Las fuerzas están formadas. De un lado, están los estudiantes, los profesores y los profesionistas liberales de Puebla. Frente a ellos, la organización poderosa de la industria, la banca, el comercio, los sinarquistas, el Frente Universitario Anticomunista sostenido por la embajada de los EU, y el clero. En el centro, como siempre, un gobierno que quisiera lavarse las manos y dejar que los problemas se resolvieran solos. Pero esta vez, lejos de contentarse con el escudo de la “iniciativa privada”, las fuerzas conservadoras se han descarado y han puesto al frente de la batalla a los sinarquistas y al clero. ¿Tolerará el Gobierno el reto abierto de las fuerzas históricas combatidas por la Independencia, la Reforma y la Revolución? ¿Reconocerá, por fin, que los eternos enemigos de México siguen en pie, dispuestos a vengarse de sus derrotas históricas? ¿Se dará cuenta de que Iturbide y Gutiérrez Estrada, Labastida y Miramón, Victoriano Huerta y Aureliano Blanquet no son fantasmas ni han sido liquidados, por más que hoy se disfracen con las togas de la “iniciativa privada” y “la civilización occidental”?

La Puebla de los Ángeles está combatiendo contra la Puebla de Zaragoza. Desde las azoteas del viejo edificio de la Universidad, una guardia permanente de jóvenes apasionados por la justicia y la libertad de su casa de estudios y del pueblo al que pertenecen, vigilan sin cesar. Ellos no permitirán, su libertad de cátedra y su honradez les sean arrebatados.

Abajo, detrás de los muros de las iglesias, en los despachos de los bancos, en las oficinas de las industrias, otros hombres, no menos decididos que los estudiantes, se disponen, nuevamente, a plantear la eterna lucha entre la minoría de los privilegiados y la mayoría de los que, para ellos, no cuentan.
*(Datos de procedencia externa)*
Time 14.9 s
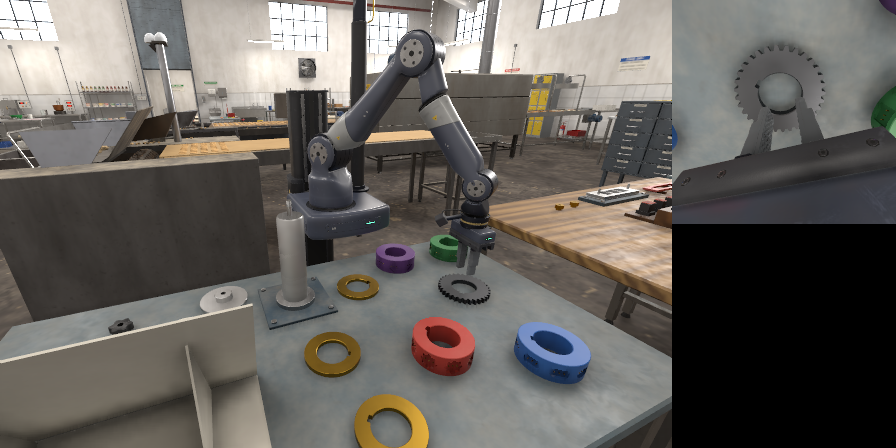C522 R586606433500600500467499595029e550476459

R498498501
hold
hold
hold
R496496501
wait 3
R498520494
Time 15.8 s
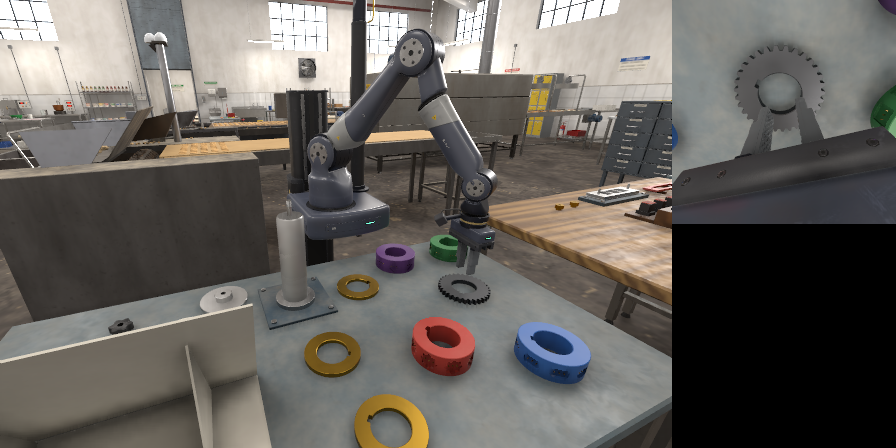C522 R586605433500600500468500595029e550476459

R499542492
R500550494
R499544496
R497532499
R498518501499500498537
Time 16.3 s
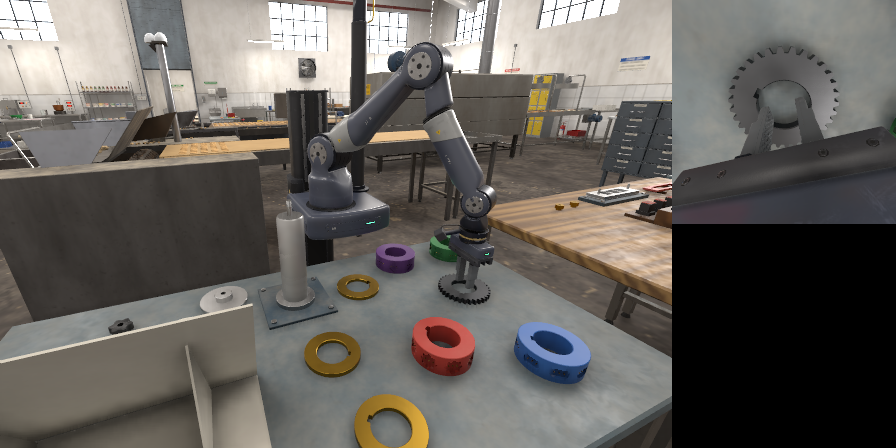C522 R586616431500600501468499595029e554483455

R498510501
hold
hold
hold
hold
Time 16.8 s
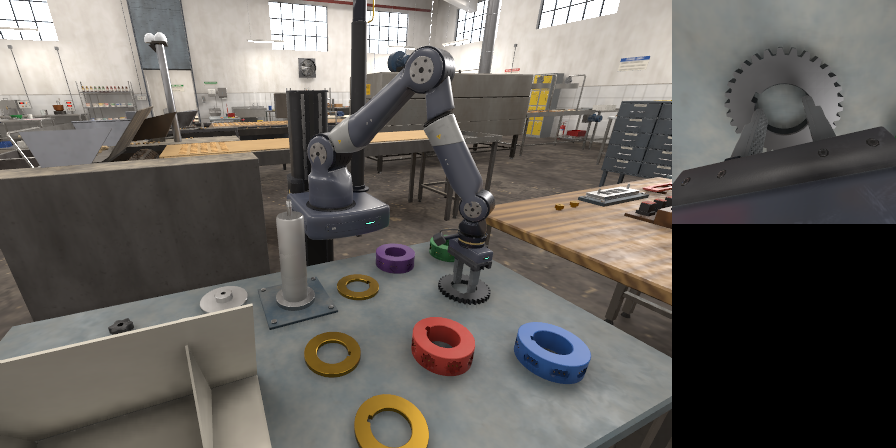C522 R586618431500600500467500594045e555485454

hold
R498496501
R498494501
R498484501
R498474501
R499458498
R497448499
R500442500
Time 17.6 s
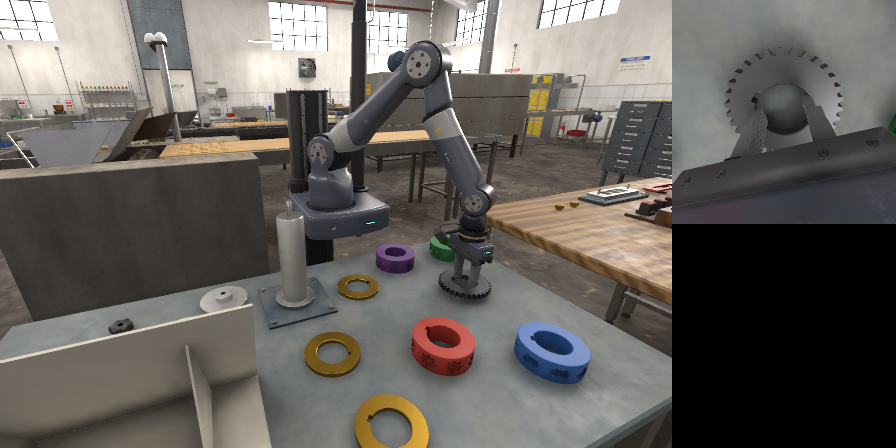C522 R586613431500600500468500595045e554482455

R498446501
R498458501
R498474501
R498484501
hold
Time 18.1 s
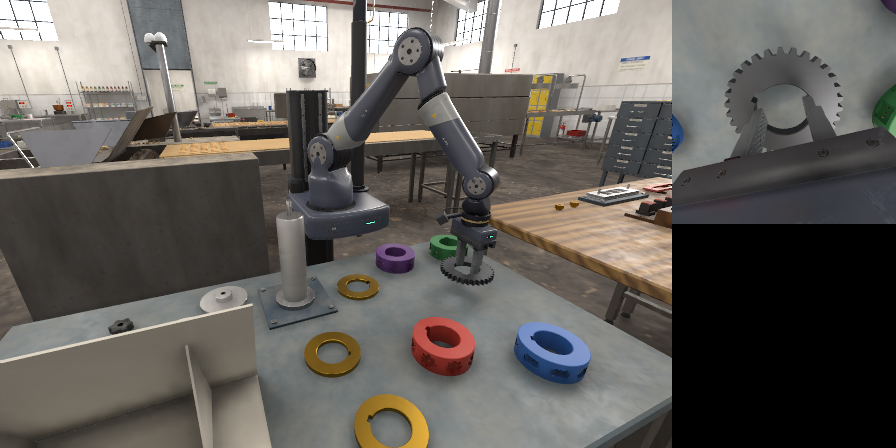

Su arma de defensa, disensión y engaño —Puebla lo demuestra— volverá a ser la Iglesia: Cristo deberá defender el agio, Cristo deberá defender las utilidades, Cristo deberá defender el dinero atesorado en los bancos.

¿Registrarán los heroicos estudiantes de Puebla de Zaragoza el embate combinado de las fuerzas más poderosas y mejor organizadas de México? Sí, resistirán hasta el fin. Pero, ¡cuánto más segura sería su lucha si detrás de ellos, estuviera una gran organización popular mexicana, capaz de alertar a toda la nación contra el peligro de esta nueva insurrección de las mismas fuerzas que asesinaron a Hidalgo, coronaron a Maximiliano y sacrificaron a Madero!